Monday, June 14, 2010

Favorite Travel Tools and Books

Home again! After three weeks on the road we were ready for our trip to come to an end.  It was a complex trip with multiple cities and genealogy research, but it all came off according to plan with the exception of frequent rainy weather.  One of the big reasons for its success was our reliance on a GPS unit both in driving and as pedestrians.  Each trip I make has some new technology to smooth the road.  On my last trip I purchased a net book and a Kindle.  The net book allowed me to post this blog, organize photos and communicate by Google video chat.  The Kindle allowed me to travel light with an extensive library.  On one of our last driving trips my husband swore that next time we were only driving if we had GPS.  That was after we passed our turnoff to Ronda, Spain and ended up in Malaga.

Before our departure I began to research GPS units.  My objective was something reasonably inexpensive with European maps included rather than requiring separate purchase.  That led me to the Garmen 275 which includes European maps and can be used for pedestrian, bike or car travel. 
With my usual belt and suspenders approach we also got a rental car with GPS.  We found it difficult to program and the only instructions were in Polish so we were grateful that we brought our own.

My husband started testing the GPS for bike travel before our departure.  As you can choose the type of vehicle that is shown on the screen we went through Poland on a virtual blue bike.  I am used to using GPS in my Prius so that is my reference point. That unit dings before a turn, while the Garmin does not.  It took awhile to focus in on turning when it got to 100 feet instead of listening for the ding and we missed a few turns before we adjusted.  The GPS also wants to make you circle rather than finding another route.

Overall it did a good job of telling us when to turn, but given the difficult Polish names it was easier to recognize our turn by watching for the street name on the screen.  Occasionally we'd lose the signal, but within a few miles it was back.  Over the course of our trip we learned how to program it with specific locations so we could easily retrieve them.  It can be set to tell you the time to a destination or the estimated time of arrival and was fairly accurate.  Driving in Poland takes longer, but it seemed to allow for that.  We especially liked a feature that told us the speed limit and the speed we were going.  The GPS can be set for miles or kilometers and we found it helpful to think in miles.
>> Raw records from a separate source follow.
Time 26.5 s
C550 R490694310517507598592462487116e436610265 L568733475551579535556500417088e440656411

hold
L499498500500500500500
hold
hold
While the GPS worked well for driving it was less useful for pedestrian travel.  Part of the challenge was determining which direction to go at the start.  Slower movement made it harder to quickly gauge if we were going in the right direction.  The features and price of the Garmen 275 made it a very good investment for European travel. Now that we've returned my husband has purchased a bike mount for it and put it to use between European trips.

When I travel I always try to read topical literature  that relates to my destination.  I had read quite a bit of non-fiction prior to our trip, but shifted to novels during our travels.  One of the books which we both read was "The Zookeeper's Wife" by Diane Akerman.
 The book is based on the true story of the Warsaw zookeeper and his wife who worked with the Underground and hid 300 Jews within the zoo.  When we found their photos at the Jewish Historical Institute among the "Righteous" we felt as if we knew them.  The book gave an interesting historical perspective on the impact of the war on Warsaw, the scope of the Uprising and an appreciation for the many Poles who saved Jews in Warsaw.  We only wished we had time to visit the zoo while in Warsaw after having read the book.

One of the other books that I read is titled "Not Me" by Michael Lavigne,
a book with an interesting premise.  The main character, Michael Rosenheim, is a standup comic whose father was believed to be a survivor and worked actively to support the Jewish community.  As his father is dying, Michael finds his father's journals from which he learns that his father was an accountant for the Nazis who faked being a survivor. At first I thought an accountant seemed rather innocuous until I realized he was accounting for hair shorn from the murdered and watches and belongings confiscated before their death. His father had served at Madjanek which we visited early in our trip. The story is in large part about how the son comes to terms with his father and his history, but it is also about how his father journeys from Nazi ideology to truly becoming what was originally a masquerade.